Оба «певца» переглянулись и дружно расхохотались, после чего Митрий пристально посмотрел на дружка:

– Так ты, Проша, выходит, проводить нас пришел?

– Да нет, други, не проводить, – со вздохом отозвался Прохор. – С вами теперь пойду.

– Вот славно как! – обрадованно воскликнула Василиска и от избытка чувств чмокнула парня в щеку. Тот покраснел, сконфузился, но было видно, что поцелуй сей ему дюже приятен.

Митька тоже обрадовался и, задумчиво покачав головой, предложил пробираться к броду.

– А по пути ты бы, Проша, рассказал нам, что да как.
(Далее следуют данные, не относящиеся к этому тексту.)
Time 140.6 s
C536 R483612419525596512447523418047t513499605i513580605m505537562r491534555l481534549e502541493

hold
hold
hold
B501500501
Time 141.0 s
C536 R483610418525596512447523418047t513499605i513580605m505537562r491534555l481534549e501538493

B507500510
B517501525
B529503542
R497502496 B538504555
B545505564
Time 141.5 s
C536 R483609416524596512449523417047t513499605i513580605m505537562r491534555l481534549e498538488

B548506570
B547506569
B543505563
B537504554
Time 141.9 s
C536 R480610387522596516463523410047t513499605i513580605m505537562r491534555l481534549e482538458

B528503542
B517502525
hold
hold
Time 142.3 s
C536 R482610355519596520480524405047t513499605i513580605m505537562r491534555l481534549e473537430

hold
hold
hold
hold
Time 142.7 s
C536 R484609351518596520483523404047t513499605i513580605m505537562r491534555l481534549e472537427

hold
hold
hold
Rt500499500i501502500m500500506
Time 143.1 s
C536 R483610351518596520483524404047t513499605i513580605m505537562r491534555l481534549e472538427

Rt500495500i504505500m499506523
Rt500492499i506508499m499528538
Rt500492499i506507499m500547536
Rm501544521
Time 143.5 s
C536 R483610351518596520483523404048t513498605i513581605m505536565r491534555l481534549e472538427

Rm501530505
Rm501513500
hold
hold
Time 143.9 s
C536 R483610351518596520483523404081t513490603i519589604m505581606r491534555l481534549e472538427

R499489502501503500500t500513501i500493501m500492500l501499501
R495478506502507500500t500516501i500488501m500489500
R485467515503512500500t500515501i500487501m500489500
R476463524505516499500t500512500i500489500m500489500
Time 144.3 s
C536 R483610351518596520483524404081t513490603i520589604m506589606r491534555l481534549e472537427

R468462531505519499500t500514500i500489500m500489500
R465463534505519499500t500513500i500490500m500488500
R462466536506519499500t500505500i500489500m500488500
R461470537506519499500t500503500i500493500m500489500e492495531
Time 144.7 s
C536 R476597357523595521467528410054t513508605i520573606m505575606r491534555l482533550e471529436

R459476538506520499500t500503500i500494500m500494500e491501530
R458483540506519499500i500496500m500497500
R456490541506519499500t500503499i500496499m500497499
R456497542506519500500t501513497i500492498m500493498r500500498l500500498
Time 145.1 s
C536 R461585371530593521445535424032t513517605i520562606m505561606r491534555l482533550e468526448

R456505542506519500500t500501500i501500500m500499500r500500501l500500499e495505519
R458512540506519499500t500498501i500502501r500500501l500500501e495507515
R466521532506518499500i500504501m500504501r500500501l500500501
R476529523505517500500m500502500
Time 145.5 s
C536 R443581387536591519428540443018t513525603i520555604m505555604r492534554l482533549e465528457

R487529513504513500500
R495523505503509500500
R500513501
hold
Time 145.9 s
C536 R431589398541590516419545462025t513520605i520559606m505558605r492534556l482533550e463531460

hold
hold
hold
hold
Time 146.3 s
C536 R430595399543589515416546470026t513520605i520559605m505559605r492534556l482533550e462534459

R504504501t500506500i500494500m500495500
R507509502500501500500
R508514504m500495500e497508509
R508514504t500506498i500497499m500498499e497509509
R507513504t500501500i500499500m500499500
Чай, мы тебе не чужие.

Молотобоец снова вздохнул, еще тяжелее прежнего, повел плечом, словно примериваясь для удара, и, с шумом выдохнув, с какой-то обреченностью махнул рукой:

– Так и быть, слушайте. Кому и рассказать, как не вам?

Выслушав Прохора, Василиска ахнула, а Митрий поскреб заросший затылок и нараспев протянул:

– Ну и дела-а-а…

Однако тут же взял себя в руки и продолжил уже самым деловым тоном:

– Значит, таможенный монах Ефимий убит при твоем содействии. Не вздыхай, ты ведь ничего не ведал! А вот хозяин твой, Платон Акимыч, похоже, тот еще змей. Ты, Прохор, думал – кого-то просто-напросто проучить придется, а вишь – дело до убийства дошло. Видать, поджидали Ефимия на бережку, у омута, куда ты его сверзил. Так?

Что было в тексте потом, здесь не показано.